The indexer uses a multi-step hierarchy to determine how to process each file:

  1. Shebang line - A #!/usr/bin/env python3 header overrides the file extension. This handles scripts with no extension or mismatched extensions.

  2. Exact filename match - Recognized filenames like Makefile, Dockerfile, Jenkinsfile, Procfile, and pom.xml are routed to the appropriate analyzer regardless of extension.

  3. Extension match - Standard file extensions (.java, .go, .py, .ts, .cs, .rb, .php, .tf) select the language analyzer.

  4. Path pattern match - Files matching path patterns like .github/workflows/*.yml are classified by their location in the repository.

  5. Content sniffing - YAML files are classified by their top-level keys. SQL files are checked for DDL statements (CREATE TABLE, ALTER TABLE).

  6. go-enry fallback - The go-enry library provides a final classification based on heuristics.

  7. Text analyzer fallback - Files that do not match any tree-sitter grammar are passed to text analyzers for structured extraction.

Some files carry valuable intelligence but have no tree-sitter grammar. The indexer includes dedicated text analyzers for these formats:

File type Analyzer What it extracts
OpenAPI/Swagger (YAML/JSON) openapi API endpoints, request/response schemas, authentication requirements
SQL DDL files sqlddl Table definitions, column types, constraints, indexes, foreign keys
Maven pom.xml maven Project dependencies, build plugins, module structure
Java .properties files properties Configuration keys, values, and which files define or consume them

Text analyzers produce the same IndexOutput as language analyzers and follow the same batch upload path.

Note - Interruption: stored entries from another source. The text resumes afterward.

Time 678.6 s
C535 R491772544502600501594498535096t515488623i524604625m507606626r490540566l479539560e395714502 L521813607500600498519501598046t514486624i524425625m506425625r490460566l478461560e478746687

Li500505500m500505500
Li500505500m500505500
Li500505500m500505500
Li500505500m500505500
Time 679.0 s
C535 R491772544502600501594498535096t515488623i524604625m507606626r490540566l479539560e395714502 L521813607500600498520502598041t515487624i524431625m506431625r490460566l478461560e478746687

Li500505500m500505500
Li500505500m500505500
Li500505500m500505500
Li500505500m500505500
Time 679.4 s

Before any analysis, the indexer filters out files that provide no code intelligence value. This keeps indexing fast and avoids noise in search results.

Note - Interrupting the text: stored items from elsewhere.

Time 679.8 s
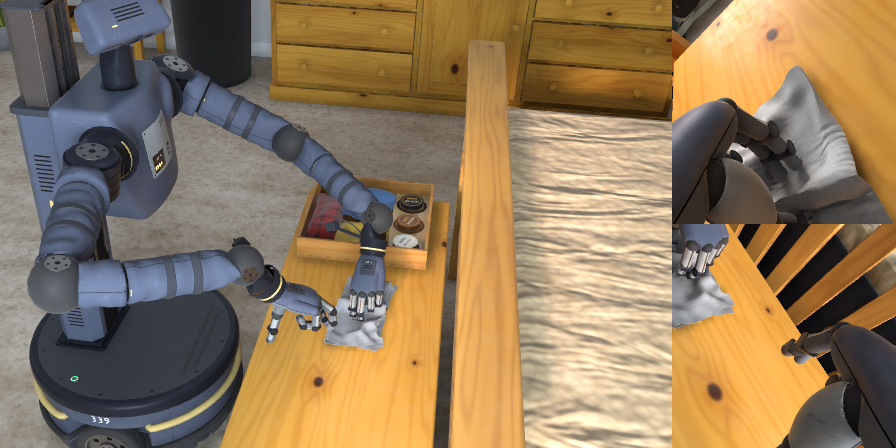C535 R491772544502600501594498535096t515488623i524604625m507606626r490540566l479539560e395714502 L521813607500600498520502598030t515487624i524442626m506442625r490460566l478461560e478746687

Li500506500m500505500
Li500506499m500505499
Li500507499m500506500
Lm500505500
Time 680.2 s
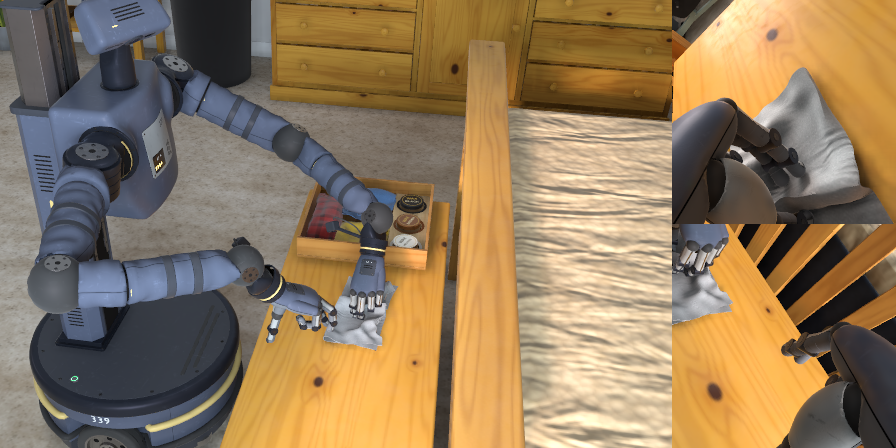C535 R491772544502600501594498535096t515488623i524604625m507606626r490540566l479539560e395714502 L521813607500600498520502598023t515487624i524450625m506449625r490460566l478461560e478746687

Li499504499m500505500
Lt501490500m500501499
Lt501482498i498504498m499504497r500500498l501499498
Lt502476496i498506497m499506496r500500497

Dependency directories - node_modules/, vendor/, target/, .gradle/, Pods/, and similar package manager output.

Build artifacts - dist/, build/, out/, .next/, bin/, obj/, and compiled output directories.

Binary extensions - .class, .jar, .dll, .so, .wasm, .png, .jpg, .woff2, and other non-text formats.

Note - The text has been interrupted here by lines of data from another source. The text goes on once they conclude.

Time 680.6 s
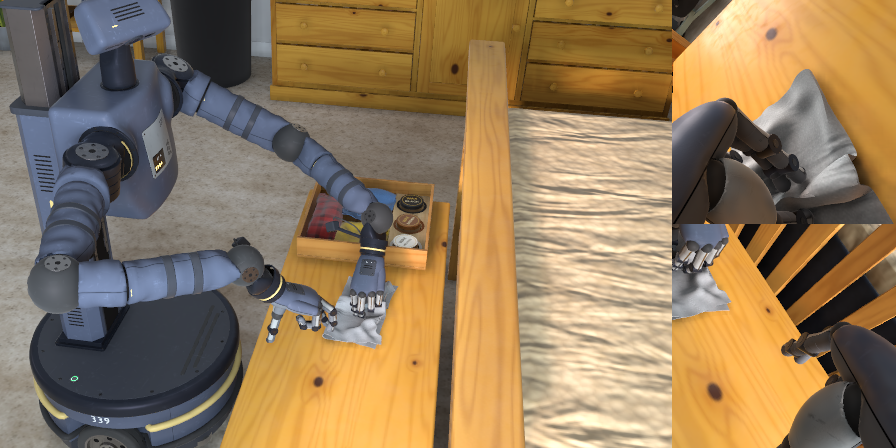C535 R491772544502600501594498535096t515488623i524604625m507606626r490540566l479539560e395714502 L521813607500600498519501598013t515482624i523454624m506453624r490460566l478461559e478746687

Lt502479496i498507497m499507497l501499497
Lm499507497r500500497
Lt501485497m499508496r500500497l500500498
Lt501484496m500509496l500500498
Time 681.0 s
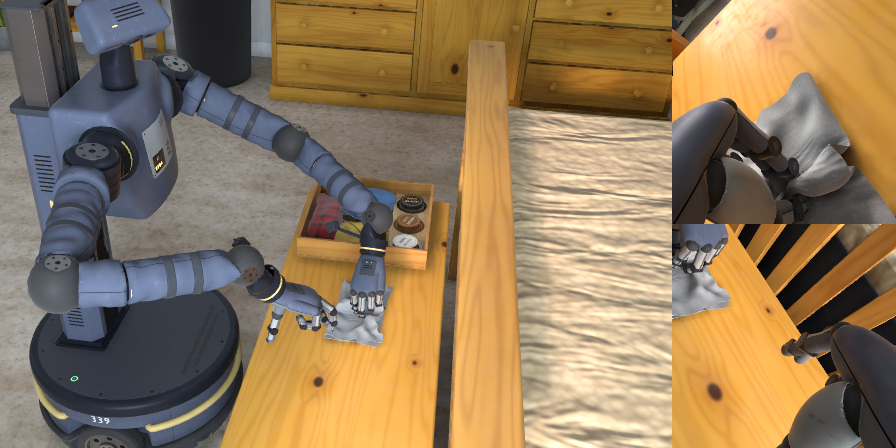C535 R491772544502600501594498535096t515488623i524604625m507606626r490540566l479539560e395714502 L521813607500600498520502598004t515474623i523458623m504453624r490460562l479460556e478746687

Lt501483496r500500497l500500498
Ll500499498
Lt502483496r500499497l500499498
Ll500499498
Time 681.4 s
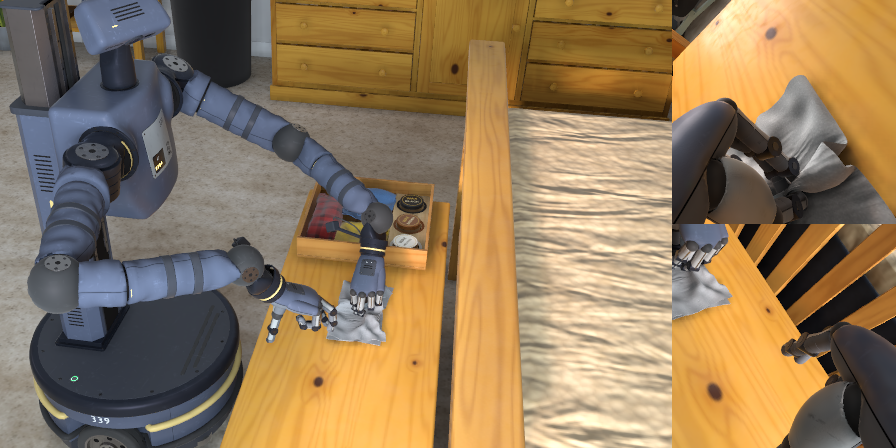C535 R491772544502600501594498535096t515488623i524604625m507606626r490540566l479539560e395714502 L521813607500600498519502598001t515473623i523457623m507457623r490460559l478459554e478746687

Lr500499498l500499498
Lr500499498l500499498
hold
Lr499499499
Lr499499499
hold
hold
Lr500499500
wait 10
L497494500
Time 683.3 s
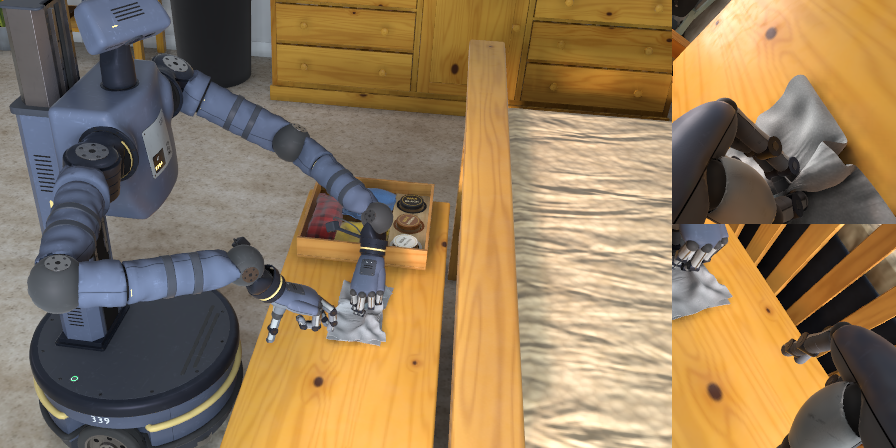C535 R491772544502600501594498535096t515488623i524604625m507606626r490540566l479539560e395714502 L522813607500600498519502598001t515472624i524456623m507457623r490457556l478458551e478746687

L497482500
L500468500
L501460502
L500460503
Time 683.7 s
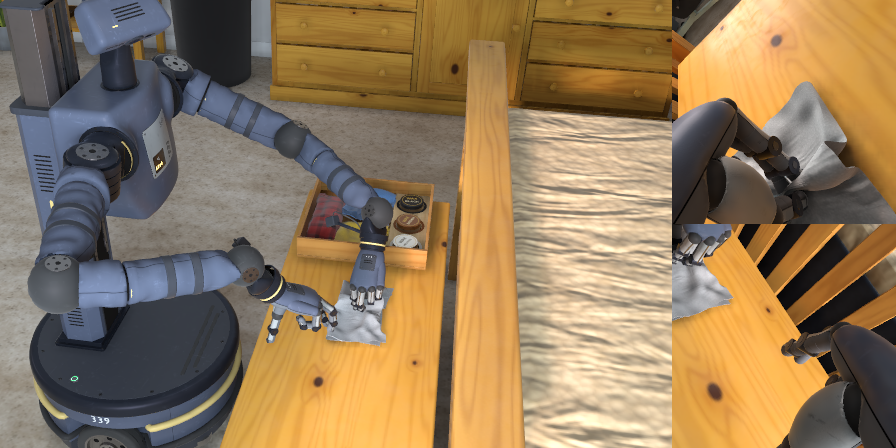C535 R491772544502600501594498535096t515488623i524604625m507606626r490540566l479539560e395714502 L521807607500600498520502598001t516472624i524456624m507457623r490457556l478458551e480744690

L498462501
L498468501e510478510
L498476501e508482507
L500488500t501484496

Lock files - package-lock.json, yarn.lock, go.sum, Cargo.lock, Gemfile.lock, and other dependency lock files.

Secrets - .env, .env.*, .pem, .key, .crt, and other files that may contain credentials.

IDE and OS files - .vscode/, .idea/, .DS_Store, .cache/, coverage/, and editor/OS metadata.

All exclusion patterns use O(1) map lookups by directory name, file extension, or exact filename. To see the full list of patterns, refer to the source in indexer/internal/pipeline/exclusions.go.